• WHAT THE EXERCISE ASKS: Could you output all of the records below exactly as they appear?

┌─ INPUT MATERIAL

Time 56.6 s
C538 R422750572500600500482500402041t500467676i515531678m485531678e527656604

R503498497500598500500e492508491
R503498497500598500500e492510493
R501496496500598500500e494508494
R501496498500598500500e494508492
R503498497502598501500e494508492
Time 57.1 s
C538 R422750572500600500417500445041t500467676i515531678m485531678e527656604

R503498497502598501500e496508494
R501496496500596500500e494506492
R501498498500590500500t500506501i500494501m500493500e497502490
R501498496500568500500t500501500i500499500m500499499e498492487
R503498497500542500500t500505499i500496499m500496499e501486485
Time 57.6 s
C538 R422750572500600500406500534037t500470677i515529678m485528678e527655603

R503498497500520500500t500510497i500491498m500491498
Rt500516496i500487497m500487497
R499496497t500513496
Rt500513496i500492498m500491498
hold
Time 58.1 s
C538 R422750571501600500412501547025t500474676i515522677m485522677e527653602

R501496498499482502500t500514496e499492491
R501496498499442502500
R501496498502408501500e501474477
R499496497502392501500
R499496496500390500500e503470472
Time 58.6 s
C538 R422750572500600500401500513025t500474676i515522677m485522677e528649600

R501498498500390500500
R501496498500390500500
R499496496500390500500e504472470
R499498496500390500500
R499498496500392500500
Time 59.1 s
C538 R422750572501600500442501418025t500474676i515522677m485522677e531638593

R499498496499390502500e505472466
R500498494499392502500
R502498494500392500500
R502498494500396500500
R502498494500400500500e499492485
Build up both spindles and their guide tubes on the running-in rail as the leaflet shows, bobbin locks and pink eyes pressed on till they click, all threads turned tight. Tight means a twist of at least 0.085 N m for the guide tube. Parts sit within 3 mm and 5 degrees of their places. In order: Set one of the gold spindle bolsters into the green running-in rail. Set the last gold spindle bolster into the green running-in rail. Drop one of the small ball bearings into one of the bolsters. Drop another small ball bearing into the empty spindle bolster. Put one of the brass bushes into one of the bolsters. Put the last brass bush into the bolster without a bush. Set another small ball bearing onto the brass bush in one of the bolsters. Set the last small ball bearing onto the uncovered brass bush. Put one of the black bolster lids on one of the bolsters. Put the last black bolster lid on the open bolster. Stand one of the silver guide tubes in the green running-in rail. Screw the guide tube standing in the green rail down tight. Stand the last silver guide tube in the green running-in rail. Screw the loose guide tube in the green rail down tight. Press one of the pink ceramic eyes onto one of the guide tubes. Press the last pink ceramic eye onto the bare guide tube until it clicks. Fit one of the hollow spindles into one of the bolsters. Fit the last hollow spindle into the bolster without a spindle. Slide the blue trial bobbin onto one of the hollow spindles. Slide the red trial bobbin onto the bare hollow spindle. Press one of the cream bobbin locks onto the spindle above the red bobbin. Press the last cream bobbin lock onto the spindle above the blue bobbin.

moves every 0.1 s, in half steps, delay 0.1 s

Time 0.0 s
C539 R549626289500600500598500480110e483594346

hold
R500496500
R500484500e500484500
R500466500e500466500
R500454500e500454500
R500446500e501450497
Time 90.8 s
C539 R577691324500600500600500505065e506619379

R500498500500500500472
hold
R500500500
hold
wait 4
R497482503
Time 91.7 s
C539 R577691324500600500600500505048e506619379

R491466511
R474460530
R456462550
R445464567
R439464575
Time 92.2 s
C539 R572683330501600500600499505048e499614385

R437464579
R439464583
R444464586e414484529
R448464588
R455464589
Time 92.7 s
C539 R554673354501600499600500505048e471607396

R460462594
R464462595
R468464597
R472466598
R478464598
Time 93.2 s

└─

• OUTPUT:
Time 56.6 s
C538 R422750572500600500482500402041t500467676i515531678m485531678e527656604

R503498497500598500500e492508491
R503498497500598500500e492510493
R501496496500598500500e494508494
R501496498500598500500e494508492
R503498497502598501500e494508492
Time 57.1 s
C538 R422750572500600500417500445041t500467676i515531678m485531678e527656604

R503498497502598501500e496508494
R501496496500596500500e494506492
R501498498500590500500t500506501i500494501m500493500e497502490
R501498496500568500500t500501500i500499500m500499499e498492487
R503498497500542500500t500505499i500496499m500496499e501486485
Time 57.6 s
C538 R422750572500600500406500534037t500470677i515529678m485528678e527655603

R503498497500520500500t500510497i500491498m500491498
Rt500516496i500487497m500487497
R499496497t500513496
Rt500513496i500492498m500491498
hold
Time 58.1 s
C538 R422750571501600500412501547025t500474676i515522677m485522677e527653602

R501496498499482502500t500514496e499492491
R501496498499442502500
R501496498502408501500e501474477
R499496497502392501500
R499496496500390500500e503470472
Time 58.6 s
C538 R422750572500600500401500513025t500474676i515522677m485522677e528649600

R501498498500390500500
R501496498500390500500
R499496496500390500500e504472470
R499498496500390500500
R499498496500392500500
Time 59.1 s
C538 R422750572501600500442501418025t500474676i515522677m485522677e531638593

R499498496499390502500e505472466
R500498494499392502500
R502498494500392500500
R502498494500396500500
R502498494500400500500e499492485
Build up both spindles and their guide tubes on the running-in rail as the leaflet shows, bobbin locks and pink eyes pressed on till they click, all threads turned tight. Tight means a twist of at least 0.085 N m for the guide tube. Parts sit within 3 mm and 5 degrees of their places. In order: Set one of the gold spindle bolsters into the green running-in rail. Set the last gold spindle bolster into the green running-in rail. Drop one of the small ball bearings into one of the bolsters. Drop another small ball bearing into the empty spindle bolster. Put one of the brass bushes into one of the bolsters. Put the last brass bush into the bolster without a bush. Set another small ball bearing onto the brass bush in one of the bolsters. Set the last small ball bearing onto the uncovered brass bush. Put one of the black bolster lids on one of the bolsters. Put the last black bolster lid on the open bolster. Stand one of the silver guide tubes in the green running-in rail. Screw the guide tube standing in the green rail down tight. Stand the last silver guide tube in the green running-in rail. Screw the loose guide tube in the green rail down tight. Press one of the pink ceramic eyes onto one of the guide tubes. Press the last pink ceramic eye onto the bare guide tube until it clicks. Fit one of the hollow spindles into one of the bolsters. Fit the last hollow spindle into the bolster without a spindle. Slide the blue trial bobbin onto one of the hollow spindles. Slide the red trial bobbin onto the bare hollow spindle. Press one of the cream bobbin locks onto the spindle above the red bobbin. Press the last cream bobbin lock onto the spindle above the blue bobbin.

moves every 0.1 s, in half steps, delay 0.1 s

Time 0.0 s
C539 R549626289500600500598500480110e483594346

hold
R500496500
R500484500e500484500
R500466500e500466500
R500454500e500454500
R500446500e501450497
Time 90.8 s
C539 R577691324500600500600500505065e506619379

R500498500500500500472
hold
R500500500
hold
wait 4
R497482503
Time 91.7 s
C539 R577691324500600500600500505048e506619379

R491466511
R474460530
R456462550
R445464567
R439464575
Time 92.2 s
C539 R572683330501600500600499505048e499614385

R437464579
R439464583
R444464586e414484529
R448464588
R455464589
Time 92.7 s
C539 R554673354501600499600500505048e471607396

R460462594
R464462595
R468464597
R472466598
R478464598
Time 93.2 s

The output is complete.